Sunday, June 24, 2007

I Am With You


This is my favorite portrait of Walt Whitman. This Walt Whitman is not the "good gray poet" we are taught about in school. This portrait is sometimes called his "Christ" portrait, and one can see why. There is serenity in this portrait and Whitman looks deeply spiritual. That calm gaze penetrates you, knows you, exudes compassion. It's hard to look away. But Whitman was also a man of contradictions, and he himself warned that he wasn't the good-natured, easy friend we might suppose him to be:



Are you the new person drawn toward me, and asking something significant of me? / Do you think it so easy to have me become your lover? / Do you suppose I am trusty and faithful? / Do you see no further than this facade--this smooth and tolerant manner of me?



There's much about Whitman that has the capability to offend, but that is what makes reading him so delicious. To understand Whitman, we must have learned to understand paradox and contradiction. To understand Whitman, we have to be able to relish life's questions. Whitman's poetry was dangerous when it was written and it's dangerous now, and that's why I love it. It is non-conformist in every way. To read and to understand a Whitman poem is to become potentially dangerous yourself, and I like the edginess of that. One of the things I most love about Walt Whitman is his affection for his unseen reader, which is palpable in his poems "Song of Myself," "I Sing the Body Electric," "Song of the Open Road," and, my favorite, "Crossing Brooklyn Ferry":

I am with you, you men and women of a generation, or ever so many generations hence, / I project myself, also I return--I am with you, and you know how it is.


What is so beautiful about this, for me, is that Whitman transcends time and place and at the same time he renews my belief that being a writer is an important thing, a life-affirming thing. His presence is so real as I read his poems that I can feel his breath stirring my hair or warming the back of my neck. Whitman's poetry was not very popular in his own time, and excepting Hart Crane's work, Whitman's influence was not what I would call huge for the first half of the 20th Century. Whitman came to power in the 1950s and 1060s with the Beats who loved those long lines of free verse, the sexual freedom in the lines, the expansion and the movement in the lines which Kerouac would act out in writing On The Road. By the 1970s, when I did my undergraduate work, Walt Whitman was a necessary part of the literature curriculum, though somewhat of an ill fit for post-Watergate times. I remember that the cynicism of that decade made it difficult for me to connect with Whitman's poems and yet I saved my lumpy battered copy of Leaves of Grass, and I still have that college copy, although it got soaked when Allen accidentally drove into a swamp and flooded the whole bottom of our car. I knew the poems were important; I just didn't know how to understand them. To explicate a Whitman poem line by line is to destroy the spirit and life of the poem. But explication was what I did best in those days.

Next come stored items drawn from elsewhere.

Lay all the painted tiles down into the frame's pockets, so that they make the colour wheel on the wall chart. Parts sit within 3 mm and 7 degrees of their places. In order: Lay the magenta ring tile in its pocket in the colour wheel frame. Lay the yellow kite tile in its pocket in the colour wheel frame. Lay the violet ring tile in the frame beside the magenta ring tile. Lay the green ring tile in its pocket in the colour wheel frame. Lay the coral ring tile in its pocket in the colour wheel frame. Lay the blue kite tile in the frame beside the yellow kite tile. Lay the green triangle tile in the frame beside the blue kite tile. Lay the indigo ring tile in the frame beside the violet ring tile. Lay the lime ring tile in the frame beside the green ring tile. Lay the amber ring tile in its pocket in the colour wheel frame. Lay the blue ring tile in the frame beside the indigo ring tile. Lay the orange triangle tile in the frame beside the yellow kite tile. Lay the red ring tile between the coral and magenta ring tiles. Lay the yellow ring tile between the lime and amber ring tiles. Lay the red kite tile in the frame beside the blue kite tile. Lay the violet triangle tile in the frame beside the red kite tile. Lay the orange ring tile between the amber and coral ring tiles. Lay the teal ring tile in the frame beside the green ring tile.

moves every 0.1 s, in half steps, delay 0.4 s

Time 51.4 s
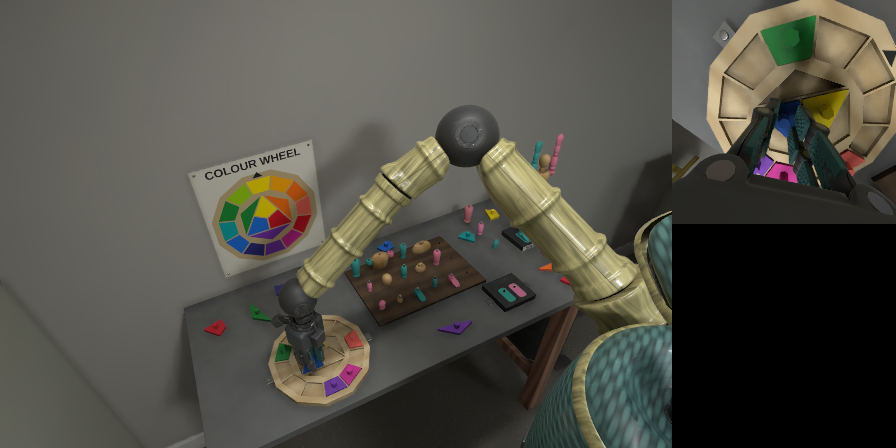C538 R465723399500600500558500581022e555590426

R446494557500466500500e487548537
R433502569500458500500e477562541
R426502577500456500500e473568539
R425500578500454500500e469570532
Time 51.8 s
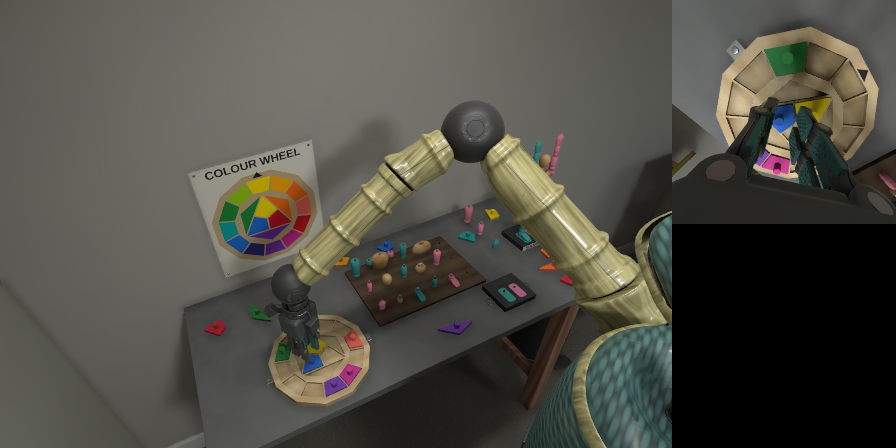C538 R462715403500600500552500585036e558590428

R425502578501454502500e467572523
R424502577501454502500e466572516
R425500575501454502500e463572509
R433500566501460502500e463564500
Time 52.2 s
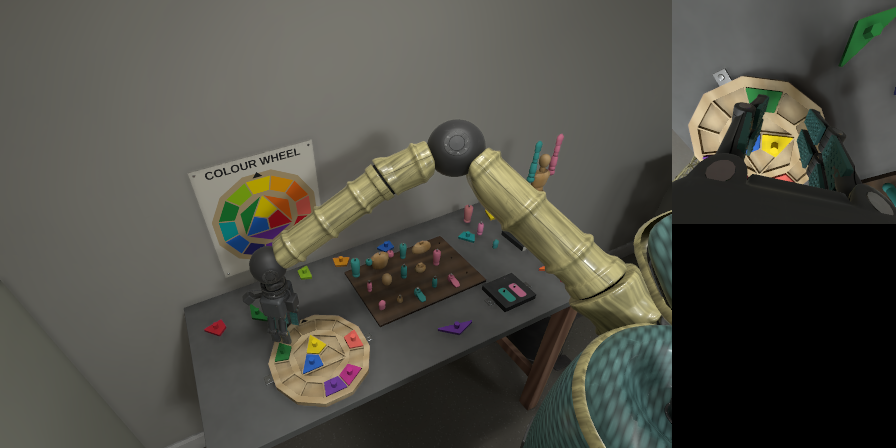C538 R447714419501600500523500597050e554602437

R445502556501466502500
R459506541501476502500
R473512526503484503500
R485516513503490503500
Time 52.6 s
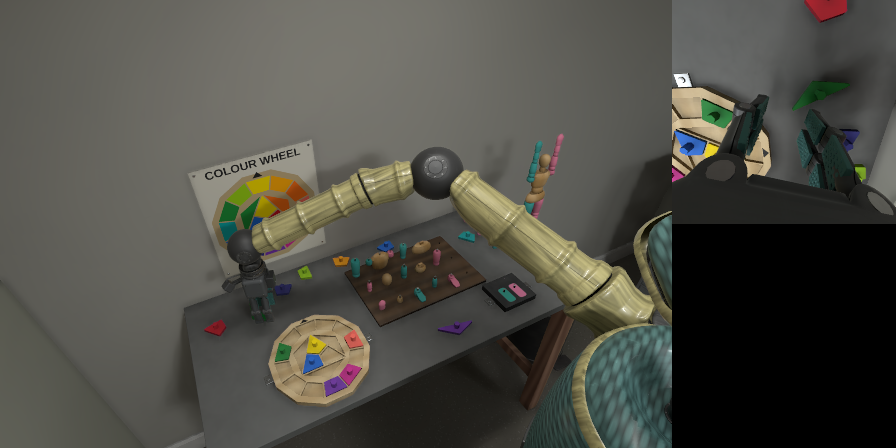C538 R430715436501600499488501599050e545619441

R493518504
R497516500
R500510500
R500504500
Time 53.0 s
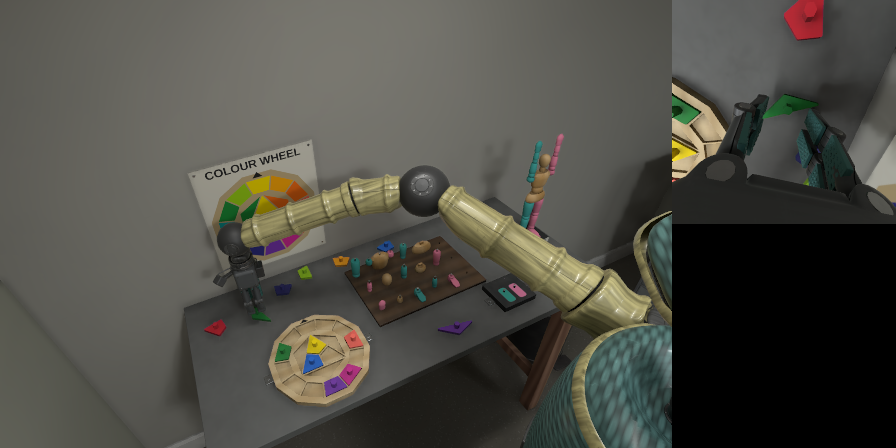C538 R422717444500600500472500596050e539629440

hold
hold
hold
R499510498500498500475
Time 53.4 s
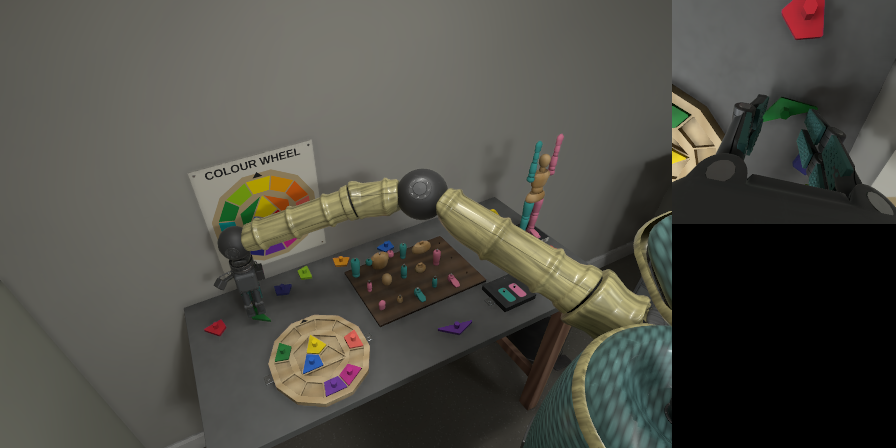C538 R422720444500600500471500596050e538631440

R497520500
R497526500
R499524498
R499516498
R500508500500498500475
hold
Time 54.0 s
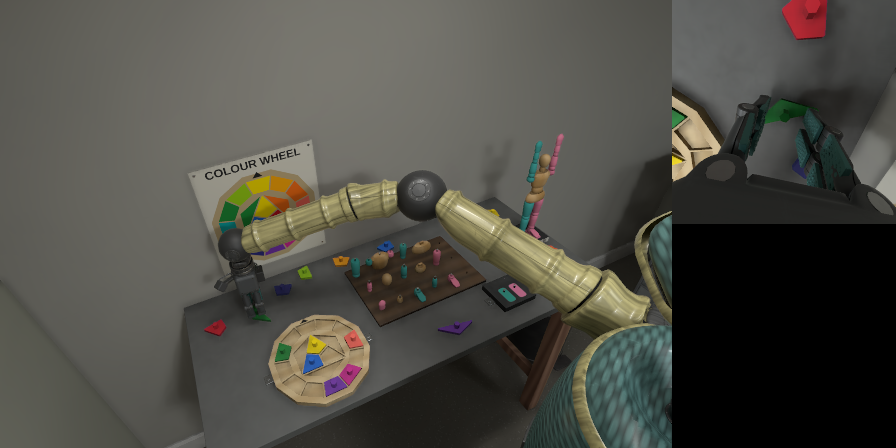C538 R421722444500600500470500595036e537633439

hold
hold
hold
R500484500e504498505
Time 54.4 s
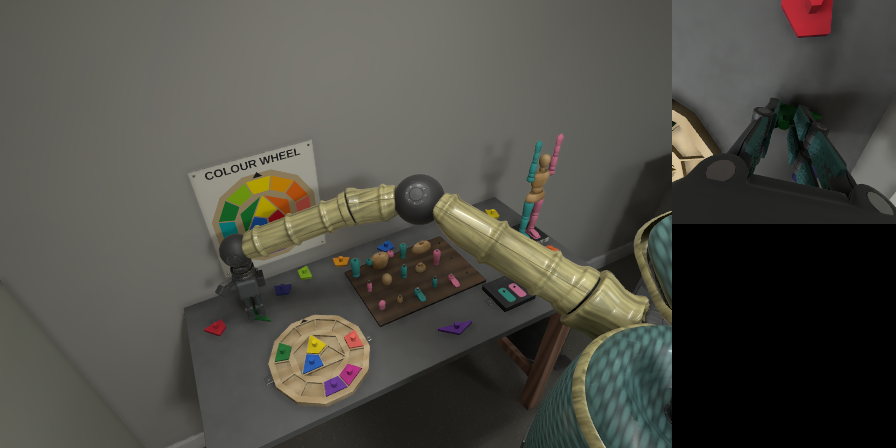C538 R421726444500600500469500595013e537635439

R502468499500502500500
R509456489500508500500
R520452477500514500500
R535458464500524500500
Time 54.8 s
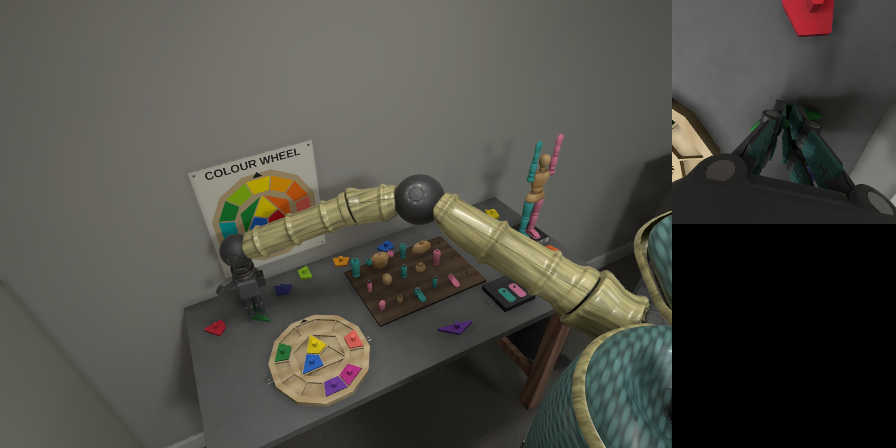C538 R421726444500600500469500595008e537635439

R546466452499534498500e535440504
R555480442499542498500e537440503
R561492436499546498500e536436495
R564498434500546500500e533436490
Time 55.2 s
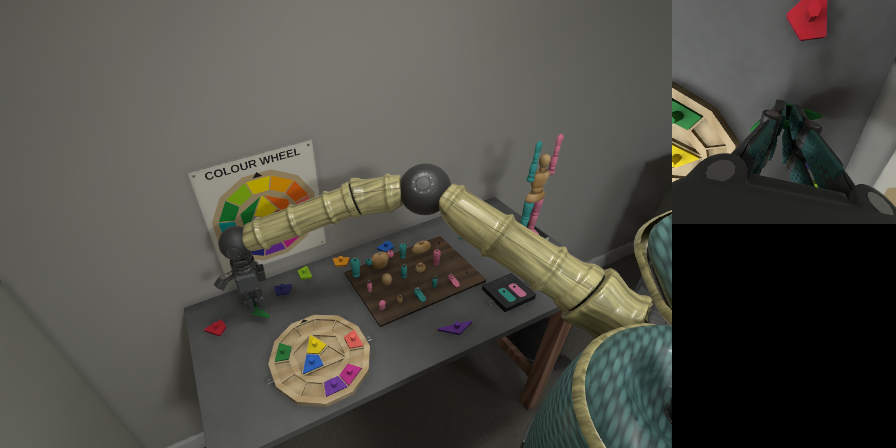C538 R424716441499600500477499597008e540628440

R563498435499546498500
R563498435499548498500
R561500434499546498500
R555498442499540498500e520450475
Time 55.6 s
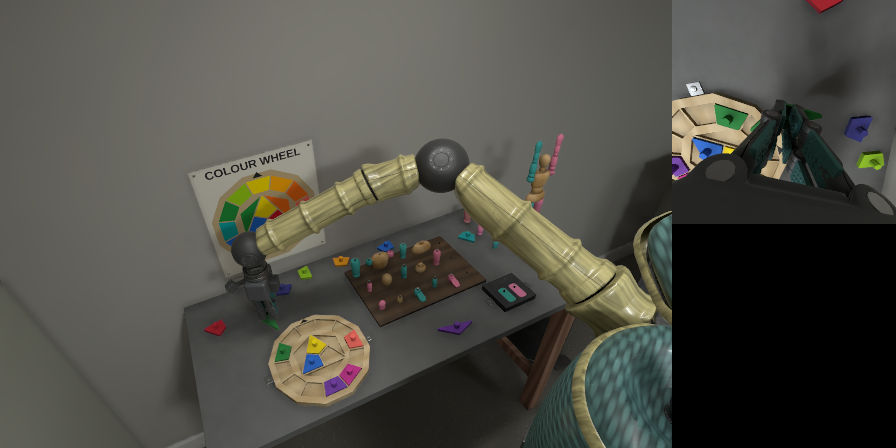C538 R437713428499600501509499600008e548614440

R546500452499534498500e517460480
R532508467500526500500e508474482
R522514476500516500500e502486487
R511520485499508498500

I think Whitman is a poet you must come to several times throughout your life. You must keep a copy of Leaves of Grass on hand and you must take it off the shelf and dust it off and read it now and again. You have to let the poems penetrate you like Whitman's eyes penetrate you in that portrait. When you do that, you can feel the divinity of everything. I've read Whitman enough at this point in my life that I do feel he is with me. As I think about it, I live in cynical times now. But something about me has changed enough to let Walt Whitman in. I've long ago given up on absolutes, and I'm not that naive young wife and mother who believed everything in my life would turn out just great because I was doing what I was "supposed" to and so I somehow deserved success. In fact, my whole idea of success was different then, more mainstream. Now I work to define success in a way that makes sense for me. This has broadened my concept of what it means to embrace life. It is as Isaac Gewirtz says of Whitman, that he had an authentic experience of the cosmos "and all that it contains--rivers, clouds, stars, animals, cruelty, compassion, and, especially, his own and other soul/bodies journeying down the open road." To me life is about his kind of realization, this kind of connection.

I bought a little jewelry box at the Goodwill yesterday for a dollar. I want to make an art box out of it and call it my Whitman Box.

3 comments:

Cynthia said...

You know I love Whitman, and this entry is a great one. I've been reading Song of Myself lately, and what you wrote about experiencing Whitman at different times in your life is so true. It means something entirely different to me now than it did the first time I read it in my teens.

emmapeelDallas said...

Ah, I love Whitman too, especially Leaves of Grass...

Judi

Erin Berger Guendelsberger said...

Theresa, you have inspired me to break out some Whitman. When I read him in college, I admit that I couldn't quite see what all of the fuss was about. Perhaps now I'll be able to appreciate his work more thoroughly.

That portrait is amazing ... really hypnotizing.